The Guardian
August 8, 2013
It seems that women these days are too clever for their own good, at least when it comes to making babies. Research emerging from the London School of Economics examining the links between intelligence and maternal urges in women claims that more of the former means less of the latter. In an ideal world, such findings might be interpreted as smart women making smart choices, but instead it seems that this research is just adding fuel to the argument that women who don’t have children, regardless of the reason, are not just selfish losers but dumb ones as well.
Satoshi Kanazawa, the LSE psychologist behind the research, discussed the findings that maternal urges drop by 25% with every extra 15 IQ points in his book The Intelligence Paradox. In the opening paragraph of the chapter titled “Why intelligent people are the ultimate losers in life”, he makes his feelings about voluntary childlessness very clear:
If any value is deeply evolutionarily familiar, it is reproductive success. If any value is truly unnatural, if there is one thing that humans (and all other species in nature) are decisively not designed for, it is voluntary childlessness. All living organisms in nature, including humans, are evolutionarily designed to reproduce. Reproductive success is the ultimate end of all biological existence.

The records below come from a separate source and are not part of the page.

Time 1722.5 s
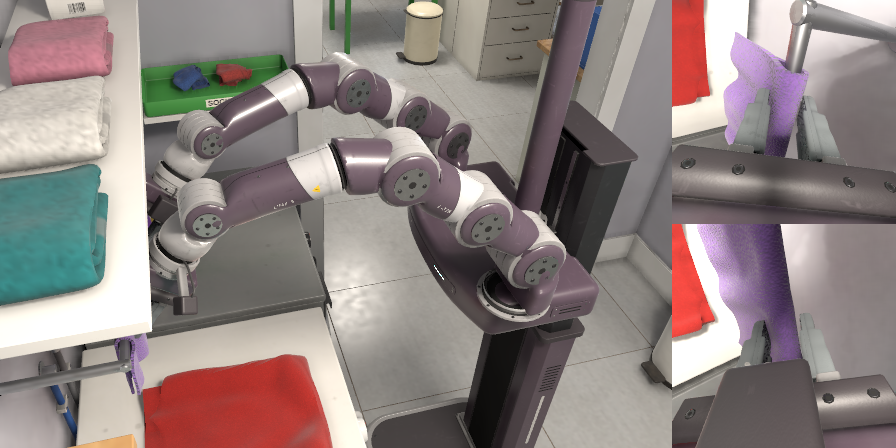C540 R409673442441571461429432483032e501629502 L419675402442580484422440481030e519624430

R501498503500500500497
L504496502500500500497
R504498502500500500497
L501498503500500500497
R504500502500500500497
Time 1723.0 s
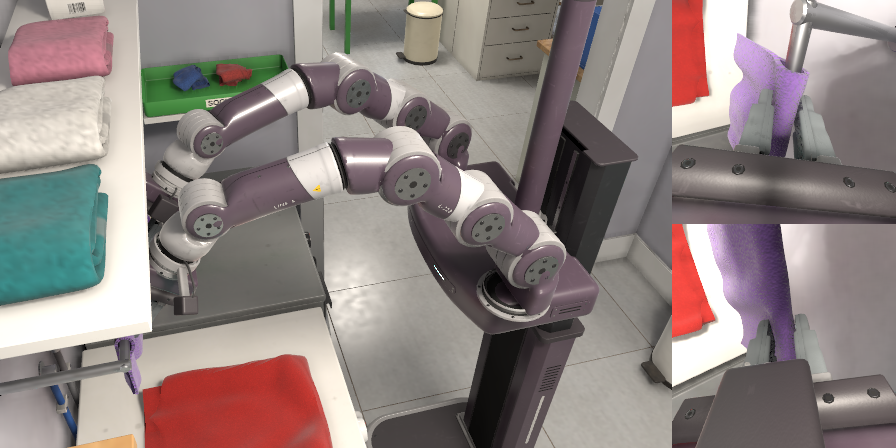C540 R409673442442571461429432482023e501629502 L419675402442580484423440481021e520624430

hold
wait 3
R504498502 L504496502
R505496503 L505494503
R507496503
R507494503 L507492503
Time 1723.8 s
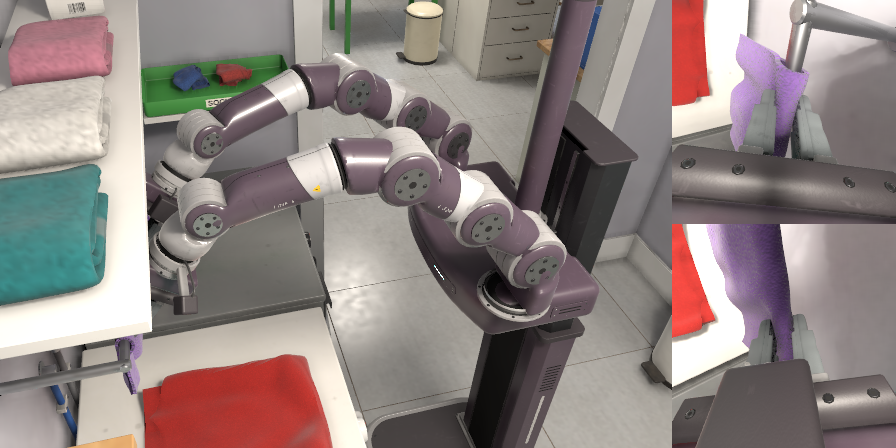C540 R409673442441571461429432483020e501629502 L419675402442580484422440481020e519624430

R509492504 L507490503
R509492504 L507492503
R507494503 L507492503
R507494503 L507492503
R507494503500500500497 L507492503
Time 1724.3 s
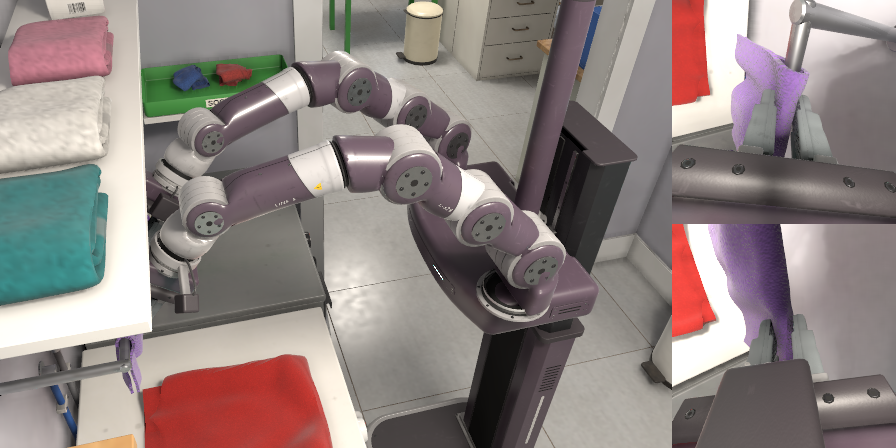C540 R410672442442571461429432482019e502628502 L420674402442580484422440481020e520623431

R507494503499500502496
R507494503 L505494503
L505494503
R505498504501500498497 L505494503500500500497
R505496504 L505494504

That said then, Kanazawa finds it paradoxical that intelligent women apparently don’t possess the desire to pursue what should be the ultimate goal of their biological existence, (hence the loser reference). He says that it’s not yet known why intelligent women are having less babies but says it’s not the reason most people assume, that women with higher IQs are more likely to go to college and have demanding careers. Basically he seems to come to the paradoxical conclusion that intelligent women just aren’t all that wise.